I know that is has no basis because it lacks at least one critical thing: real application switches.

Yes, I’m now calling load balancers application switches because I think one has to distinguish software on a general purpose server from dedicated, high-end switching hardware. For example, OpenBSD is a great operating system and has OpenBGPD, and while I could slap it onto a couple of one unit servers to function as my routers, I wouldn’t do that above a certain level.

There is a difference in the horizontal scalability for how many rails processes you can hit in the backend (previous joyeur). The limit is typically <1000 req/second and not that many mongrels, so it’s pretty easy to know that any Rails application on EC2 is not pushing a lot of traffic.

While you might think I’m biased because we do have the Accelerator product line, let me make it clear that we have that product line because we’ve also had to scale some of the oldest Rails applications around, and that constantly feeds back into the design.
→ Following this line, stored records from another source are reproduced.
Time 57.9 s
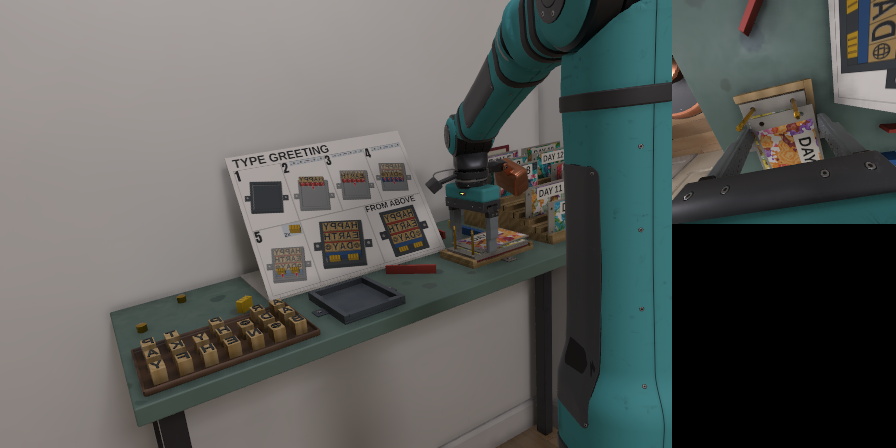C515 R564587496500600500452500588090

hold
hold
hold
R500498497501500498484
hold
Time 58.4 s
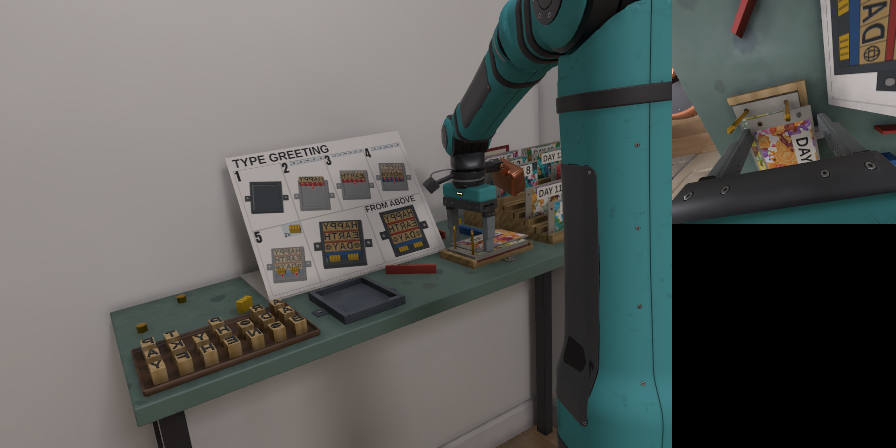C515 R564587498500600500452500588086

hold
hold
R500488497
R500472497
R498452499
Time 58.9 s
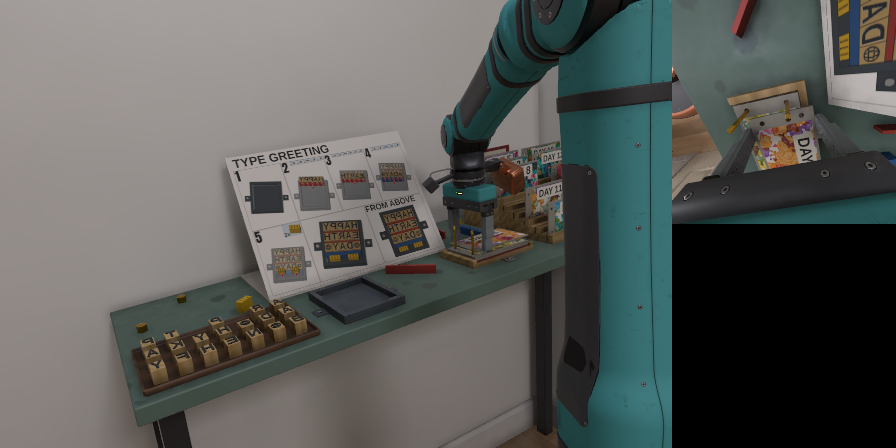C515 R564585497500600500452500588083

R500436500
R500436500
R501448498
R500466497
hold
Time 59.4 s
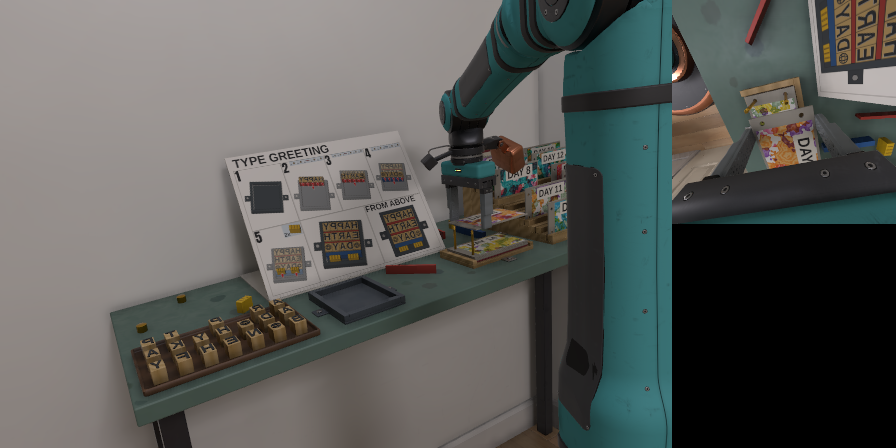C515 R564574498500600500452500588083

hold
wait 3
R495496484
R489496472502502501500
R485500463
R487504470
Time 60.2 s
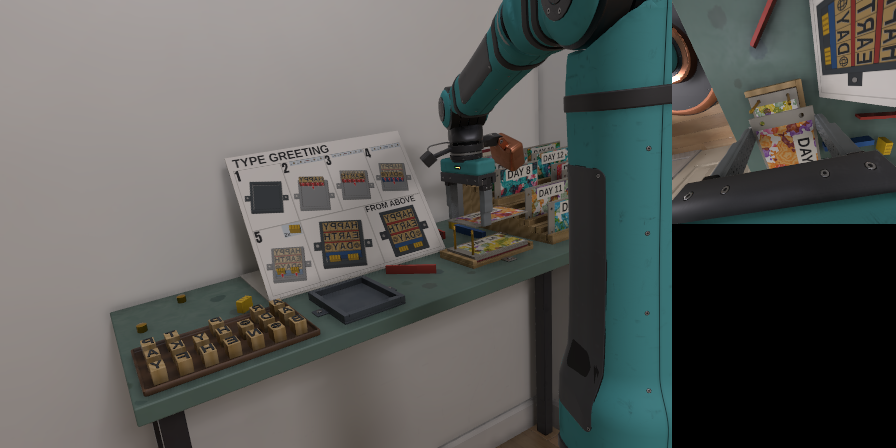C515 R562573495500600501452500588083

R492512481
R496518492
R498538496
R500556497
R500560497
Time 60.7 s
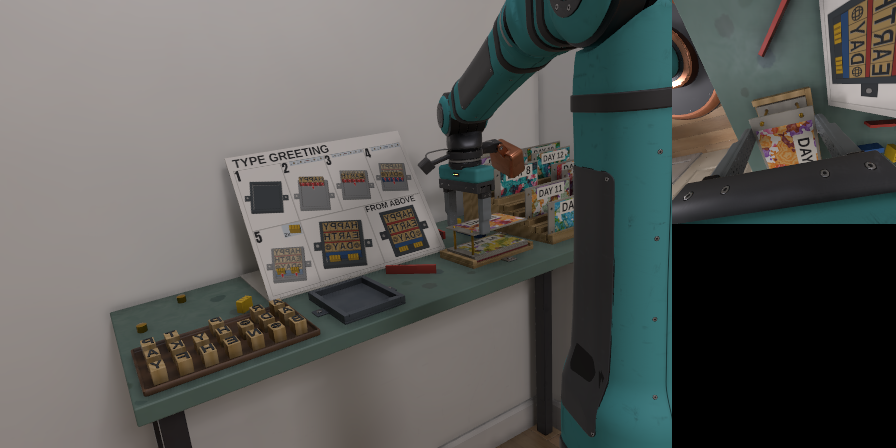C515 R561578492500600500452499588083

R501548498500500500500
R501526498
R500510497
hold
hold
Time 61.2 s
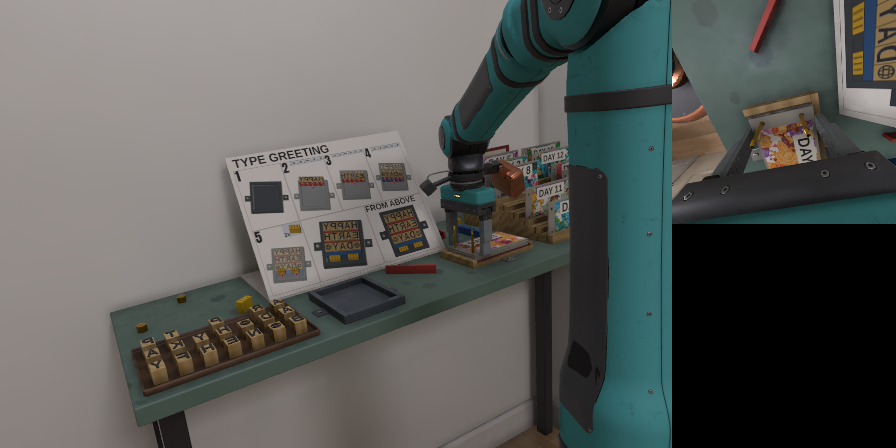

I’ve also said what I think is valid about EC2, but let’s be clear about the list of deficiencies for multi-tiered applications:

  • No IP address persistence (they all function as DHCP clients and are assigned an IP). One has to use dynamic DNS services for a given domain.
  • No block storage persistence. When the instance is gone, the data is gone. Yes I know you can send this back regularly to S3, but isn’t that actually a “hack”?
  • No opportunity for hardware-based load balancing (which happens to be the key to scaling a process based framework like Rails and mentioned above).
  • No vertical scaling (you get a 1.7Ghz CPU and 1 GB of RAM, that’s it). So like the block storage problem, this hits databases, we run about 32GB of ours in memory.
  • Can’t run your own kernel or make kernel modifications so there’s no ability for kernel and OS optimizations, and no guarantee that they’ve been done.
  • Images have to be uploaded and then moved around their network to find a launching point. This can take several minutes, if not more. Move 100 GBs around a busy gigabit network sometime and see.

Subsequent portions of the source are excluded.